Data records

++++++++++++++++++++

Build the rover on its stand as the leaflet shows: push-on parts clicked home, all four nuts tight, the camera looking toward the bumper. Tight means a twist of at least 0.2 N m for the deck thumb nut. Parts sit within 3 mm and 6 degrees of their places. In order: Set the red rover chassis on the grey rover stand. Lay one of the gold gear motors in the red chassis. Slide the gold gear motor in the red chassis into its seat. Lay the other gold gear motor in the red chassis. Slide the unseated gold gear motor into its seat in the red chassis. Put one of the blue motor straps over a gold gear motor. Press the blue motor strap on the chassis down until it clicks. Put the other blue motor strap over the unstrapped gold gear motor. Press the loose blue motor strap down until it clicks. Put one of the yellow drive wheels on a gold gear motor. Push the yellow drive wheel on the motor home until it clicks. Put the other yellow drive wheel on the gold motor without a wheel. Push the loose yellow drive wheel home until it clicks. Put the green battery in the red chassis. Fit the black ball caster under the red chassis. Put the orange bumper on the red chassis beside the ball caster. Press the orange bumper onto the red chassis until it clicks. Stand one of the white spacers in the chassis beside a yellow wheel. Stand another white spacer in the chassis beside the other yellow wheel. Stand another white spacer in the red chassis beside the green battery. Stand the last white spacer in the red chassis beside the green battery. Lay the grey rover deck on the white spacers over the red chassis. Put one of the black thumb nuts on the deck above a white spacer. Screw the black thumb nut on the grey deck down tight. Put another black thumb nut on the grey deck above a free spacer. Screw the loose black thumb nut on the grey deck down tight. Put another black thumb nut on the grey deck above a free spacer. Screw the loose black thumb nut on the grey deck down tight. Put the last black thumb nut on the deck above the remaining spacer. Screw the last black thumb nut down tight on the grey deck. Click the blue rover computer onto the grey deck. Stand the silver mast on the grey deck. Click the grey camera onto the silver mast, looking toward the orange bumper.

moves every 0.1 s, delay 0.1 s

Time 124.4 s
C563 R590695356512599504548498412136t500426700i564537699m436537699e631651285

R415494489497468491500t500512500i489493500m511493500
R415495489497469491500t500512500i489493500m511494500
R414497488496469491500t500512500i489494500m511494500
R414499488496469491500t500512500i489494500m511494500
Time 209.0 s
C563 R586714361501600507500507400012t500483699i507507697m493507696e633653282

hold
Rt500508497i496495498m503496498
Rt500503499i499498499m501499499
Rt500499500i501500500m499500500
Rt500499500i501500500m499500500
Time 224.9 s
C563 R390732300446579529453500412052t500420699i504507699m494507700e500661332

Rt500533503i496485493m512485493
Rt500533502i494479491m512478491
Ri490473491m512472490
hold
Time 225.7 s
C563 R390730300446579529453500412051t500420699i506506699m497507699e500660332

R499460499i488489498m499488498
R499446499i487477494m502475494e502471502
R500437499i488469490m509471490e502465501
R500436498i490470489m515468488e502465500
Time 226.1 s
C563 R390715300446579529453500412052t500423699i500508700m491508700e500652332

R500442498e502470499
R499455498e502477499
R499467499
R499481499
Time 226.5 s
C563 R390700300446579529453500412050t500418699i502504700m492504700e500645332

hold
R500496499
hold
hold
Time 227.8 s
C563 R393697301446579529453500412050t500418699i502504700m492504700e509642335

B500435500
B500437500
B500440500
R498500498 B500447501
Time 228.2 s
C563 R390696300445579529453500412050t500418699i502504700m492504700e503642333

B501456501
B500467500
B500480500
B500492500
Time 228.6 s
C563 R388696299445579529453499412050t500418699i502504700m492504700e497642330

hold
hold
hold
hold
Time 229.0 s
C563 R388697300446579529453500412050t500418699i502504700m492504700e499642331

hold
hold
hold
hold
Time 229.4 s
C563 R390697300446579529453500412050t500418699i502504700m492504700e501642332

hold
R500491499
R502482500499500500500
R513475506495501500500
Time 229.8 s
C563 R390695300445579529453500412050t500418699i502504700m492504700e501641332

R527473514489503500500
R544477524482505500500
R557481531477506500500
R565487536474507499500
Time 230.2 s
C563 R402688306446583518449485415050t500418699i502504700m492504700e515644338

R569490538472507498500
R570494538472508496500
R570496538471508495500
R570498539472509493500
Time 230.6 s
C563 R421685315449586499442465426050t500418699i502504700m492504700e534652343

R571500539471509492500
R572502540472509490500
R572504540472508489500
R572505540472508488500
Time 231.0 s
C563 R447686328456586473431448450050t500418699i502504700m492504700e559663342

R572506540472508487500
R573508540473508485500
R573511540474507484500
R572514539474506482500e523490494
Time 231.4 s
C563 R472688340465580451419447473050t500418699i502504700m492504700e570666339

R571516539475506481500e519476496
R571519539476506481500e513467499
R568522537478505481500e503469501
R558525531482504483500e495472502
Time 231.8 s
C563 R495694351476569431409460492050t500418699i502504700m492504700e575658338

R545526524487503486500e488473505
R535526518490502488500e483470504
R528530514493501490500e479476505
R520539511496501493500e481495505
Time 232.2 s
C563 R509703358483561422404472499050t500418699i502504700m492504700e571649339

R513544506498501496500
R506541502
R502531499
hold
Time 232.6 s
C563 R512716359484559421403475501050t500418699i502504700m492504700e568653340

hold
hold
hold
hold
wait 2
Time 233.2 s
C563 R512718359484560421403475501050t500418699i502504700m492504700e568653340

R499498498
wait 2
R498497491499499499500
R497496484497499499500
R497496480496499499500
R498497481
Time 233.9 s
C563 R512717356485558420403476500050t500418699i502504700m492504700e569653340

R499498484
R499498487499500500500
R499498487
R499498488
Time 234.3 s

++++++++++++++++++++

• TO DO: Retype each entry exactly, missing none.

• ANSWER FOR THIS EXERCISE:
Build the rover on its stand as the leaflet shows: push-on parts clicked home, all four nuts tight, the camera looking toward the bumper. Tight means a twist of at least 0.2 N m for the deck thumb nut. Parts sit within 3 mm and 6 degrees of their places. In order: Set the red rover chassis on the grey rover stand. Lay one of the gold gear motors in the red chassis. Slide the gold gear motor in the red chassis into its seat. Lay the other gold gear motor in the red chassis. Slide the unseated gold gear motor into its seat in the red chassis. Put one of the blue motor straps over a gold gear motor. Press the blue motor strap on the chassis down until it clicks. Put the other blue motor strap over the unstrapped gold gear motor. Press the loose blue motor strap down until it clicks. Put one of the yellow drive wheels on a gold gear motor. Push the yellow drive wheel on the motor home until it clicks. Put the other yellow drive wheel on the gold motor without a wheel. Push the loose yellow drive wheel home until it clicks. Put the green battery in the red chassis. Fit the black ball caster under the red chassis. Put the orange bumper on the red chassis beside the ball caster. Press the orange bumper onto the red chassis until it clicks. Stand one of the white spacers in the chassis beside a yellow wheel. Stand another white spacer in the chassis beside the other yellow wheel. Stand another white spacer in the red chassis beside the green battery. Stand the last white spacer in the red chassis beside the green battery. Lay the grey rover deck on the white spacers over the red chassis. Put one of the black thumb nuts on the deck above a white spacer. Screw the black thumb nut on the grey deck down tight. Put another black thumb nut on the grey deck above a free spacer. Screw the loose black thumb nut on the grey deck down tight. Put another black thumb nut on the grey deck above a free spacer. Screw the loose black thumb nut on the grey deck down tight. Put the last black thumb nut on the deck above the remaining spacer. Screw the last black thumb nut down tight on the grey deck. Click the blue rover computer onto the grey deck. Stand the silver mast on the grey deck. Click the grey camera onto the silver mast, looking toward the orange bumper.

moves every 0.1 s, delay 0.1 s

Time 124.4 s
C563 R590695356512599504548498412136t500426700i564537699m436537699e631651285

R415494489497468491500t500512500i489493500m511493500
R415495489497469491500t500512500i489493500m511494500
R414497488496469491500t500512500i489494500m511494500
R414499488496469491500t500512500i489494500m511494500
Time 209.0 s
C563 R586714361501600507500507400012t500483699i507507697m493507696e633653282

hold
Rt500508497i496495498m503496498
Rt500503499i499498499m501499499
Rt500499500i501500500m499500500
Rt500499500i501500500m499500500
Time 224.9 s
C563 R390732300446579529453500412052t500420699i504507699m494507700e500661332

Rt500533503i496485493m512485493
Rt500533502i494479491m512478491
Ri490473491m512472490
hold
Time 225.7 s
C563 R390730300446579529453500412051t500420699i506506699m497507699e500660332

R499460499i488489498m499488498
R499446499i487477494m502475494e502471502
R500437499i488469490m509471490e502465501
R500436498i490470489m515468488e502465500
Time 226.1 s
C563 R390715300446579529453500412052t500423699i500508700m491508700e500652332

R500442498e502470499
R499455498e502477499
R499467499
R499481499
Time 226.5 s
C563 R390700300446579529453500412050t500418699i502504700m492504700e500645332

hold
R500496499
hold
hold
Time 227.8 s
C563 R393697301446579529453500412050t500418699i502504700m492504700e509642335

B500435500
B500437500
B500440500
R498500498 B500447501
Time 228.2 s
C563 R390696300445579529453500412050t500418699i502504700m492504700e503642333

B501456501
B500467500
B500480500
B500492500
Time 228.6 s
C563 R388696299445579529453499412050t500418699i502504700m492504700e497642330

hold
hold
hold
hold
Time 229.0 s
C563 R388697300446579529453500412050t500418699i502504700m492504700e499642331

hold
hold
hold
hold
Time 229.4 s
C563 R390697300446579529453500412050t500418699i502504700m492504700e501642332

hold
R500491499
R502482500499500500500
R513475506495501500500
Time 229.8 s
C563 R390695300445579529453500412050t500418699i502504700m492504700e501641332

R527473514489503500500
R544477524482505500500
R557481531477506500500
R565487536474507499500
Time 230.2 s
C563 R402688306446583518449485415050t500418699i502504700m492504700e515644338

R569490538472507498500
R570494538472508496500
R570496538471508495500
R570498539472509493500
Time 230.6 s
C563 R421685315449586499442465426050t500418699i502504700m492504700e534652343

R571500539471509492500
R572502540472509490500
R572504540472508489500
R572505540472508488500
Time 231.0 s
C563 R447686328456586473431448450050t500418699i502504700m492504700e559663342

R572506540472508487500
R573508540473508485500
R573511540474507484500
R572514539474506482500e523490494
Time 231.4 s
C563 R472688340465580451419447473050t500418699i502504700m492504700e570666339

R571516539475506481500e519476496
R571519539476506481500e513467499
R568522537478505481500e503469501
R558525531482504483500e495472502
Time 231.8 s
C563 R495694351476569431409460492050t500418699i502504700m492504700e575658338

R545526524487503486500e488473505
R535526518490502488500e483470504
R528530514493501490500e479476505
R520539511496501493500e481495505
Time 232.2 s
C563 R509703358483561422404472499050t500418699i502504700m492504700e571649339

R513544506498501496500
R506541502
R502531499
hold
Time 232.6 s
C563 R512716359484559421403475501050t500418699i502504700m492504700e568653340

hold
hold
hold
hold
wait 2
Time 233.2 s
C563 R512718359484560421403475501050t500418699i502504700m492504700e568653340

R499498498
wait 2
R498497491499499499500
R497496484497499499500
R497496480496499499500
R498497481
Time 233.9 s
C563 R512717356485558420403476500050t500418699i502504700m492504700e569653340

R499498484
R499498487499500500500
R499498487
R499498488
Time 234.3 s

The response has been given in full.